Dean Rasheed <dean.a.rasheed@gmail.com> writes:
> This fixes an overflow error when using the numeric * operator if the
> result has more than 16383 digits after the decimal point by rounding
> the result. Overflow errors should only occur if the result has too
> many digits *before* the decimal point.

I think this needs a bit more thought.  Before, a case like
    select 1e-16000 * 1e-16000;
produced
    ERROR:  value overflows numeric format
Now you get an exact zero (with a lot of trailing zeroes, but still
it's just zero).  Doesn't that represent catastrophic loss of
precision?

In general, I'm disturbed that we just threw away the previous
promise that numeric multiplication results were exact.  That
seems like a pretty fundamental property --- which is stated
in so many words in the manual, btw --- and I'm not sure I want
to give it up.

            regards, tom lane

On Sat, 10 Jul 2021 at 16:01, Tom Lane <tgl@sss.pgh.pa.us> wrote:
>
> I think this needs a bit more thought.  Before, a case like
>         select 1e-16000 * 1e-16000;
> produced
>         ERROR:  value overflows numeric format
> Now you get an exact zero (with a lot of trailing zeroes, but still
> it's just zero).  Doesn't that represent catastrophic loss of
> precision?

Hmm, "overflow" isn't a great result for that case either.
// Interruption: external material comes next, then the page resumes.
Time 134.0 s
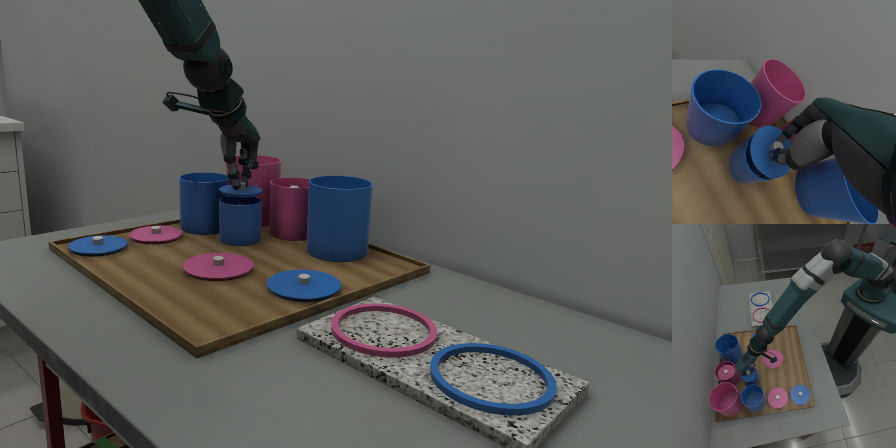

Zero is the
closest we can get to the exact result with a fixed number of digits
after the decimal point.

> In general, I'm disturbed that we just threw away the previous
> promise that numeric multiplication results were exact.  That
> seems like a pretty fundamental property --- which is stated
> in so many words in the manual, btw --- and I'm not sure I want
> to give it up.

Perhaps we should amend the statement about numeric multiplication to
say that it's exact within the limits of the numeric type's supported
scale, which we also document in the manual as 16383.

That seems a lot better than throwing an overflow error for a result
that isn't very big, which limits what's possible with numeric
multiplication to much less than 16383 digits.

Regards,
Dean